Opening the session, Kenneth Bhalla, Chief Technology Officer at Stress Engineering Services Inc., explained that even in the last couple of decades the design of subsea wells have dramatically changed, which can raise multiple complications to operators looking to conduct P&A operations if this is not properly taken into consideration. He commented, “If you look at wells which came into operation 20-30 years ago, typically they were drilled with a fourth generation blowout preventer (BOP). Relative to fifth and sixth wells, the stack has gotten taller and heavier going from 600 Kips to more than a 1000 Kips. The wellhead and casing system are going to be see much larger loads, whether that is static loads or dynamic loads and the loads of the BOP stack need to be accounted for during P&A operations.”
“Also to note is the conductor casing, which typically today are 36” x 2” X80. Going back 20-30 years ago these wells were designed with X56, 36” x 1” for example. Your conductor casing is lower yield as well as lower stiffness. In addition, if you look at conductor casing design today we push the first connector as low as possible to reduce the fatigue loads. When dealing with the P&A of wells drilled 20-30 years ago we have a different type of well design where the connectors are not as deep as they are today and are thus susceptible to potential fatigue damage and overload as well. You need to understand the fatigue damage caused by prior operations as well.”

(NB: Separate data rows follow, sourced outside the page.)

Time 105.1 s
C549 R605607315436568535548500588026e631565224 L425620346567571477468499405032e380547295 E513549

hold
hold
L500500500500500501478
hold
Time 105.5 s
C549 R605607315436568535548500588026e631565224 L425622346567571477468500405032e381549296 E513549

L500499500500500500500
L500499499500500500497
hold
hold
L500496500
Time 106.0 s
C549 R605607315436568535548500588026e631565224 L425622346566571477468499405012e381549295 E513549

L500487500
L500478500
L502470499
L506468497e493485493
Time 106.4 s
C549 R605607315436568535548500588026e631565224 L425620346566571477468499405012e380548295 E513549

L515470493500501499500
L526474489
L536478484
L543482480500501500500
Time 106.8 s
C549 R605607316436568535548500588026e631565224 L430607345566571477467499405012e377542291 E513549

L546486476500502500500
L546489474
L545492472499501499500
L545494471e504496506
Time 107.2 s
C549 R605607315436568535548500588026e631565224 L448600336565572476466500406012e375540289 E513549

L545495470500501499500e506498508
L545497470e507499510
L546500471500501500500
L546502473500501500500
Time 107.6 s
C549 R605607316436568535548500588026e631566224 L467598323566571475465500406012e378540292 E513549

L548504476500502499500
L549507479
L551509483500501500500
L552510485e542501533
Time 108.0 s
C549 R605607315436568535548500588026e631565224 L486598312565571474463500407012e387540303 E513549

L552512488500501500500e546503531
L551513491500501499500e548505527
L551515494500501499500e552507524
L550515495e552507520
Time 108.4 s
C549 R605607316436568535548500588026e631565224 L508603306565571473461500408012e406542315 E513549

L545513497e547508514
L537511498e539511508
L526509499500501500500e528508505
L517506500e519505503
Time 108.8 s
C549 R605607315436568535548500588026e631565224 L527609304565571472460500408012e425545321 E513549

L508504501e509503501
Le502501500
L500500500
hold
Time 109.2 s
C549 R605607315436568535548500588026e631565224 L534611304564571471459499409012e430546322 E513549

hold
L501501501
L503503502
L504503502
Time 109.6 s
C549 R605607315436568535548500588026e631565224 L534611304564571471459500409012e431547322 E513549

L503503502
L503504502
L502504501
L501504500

Following this, Alex Lawler, Drilling/ Completions Engineer at LLOG Exploration, added that there truly are generational differences between the designs of wells and what was fit for purpose even a decade ago is completely different environment to today. For example, he outlined the production packer generations which can affect everything. If the packer needs to be removed, the operator needs to understand if it is a shift to release or cut to release as well as other considerations such as what the cut zone is, for example.
Therefore, in order to carry out a P&A operation safely and effectively, it is paramount when planning to understand these differences, understand them early, and understand them thoroughly. It is also important to remember that you may require some specific tools designed for the well, and often these have been discontinued since drilling. Sometimes these could be in another part of the world, and if this is not planned for it could cause real problems down the line.
Getting the right information
With older wells that have often changed owners several times, the information and documentation is frequently unavailable. It can therefore be incredibly difficult to find out everything you need to know before planning a P&A operation.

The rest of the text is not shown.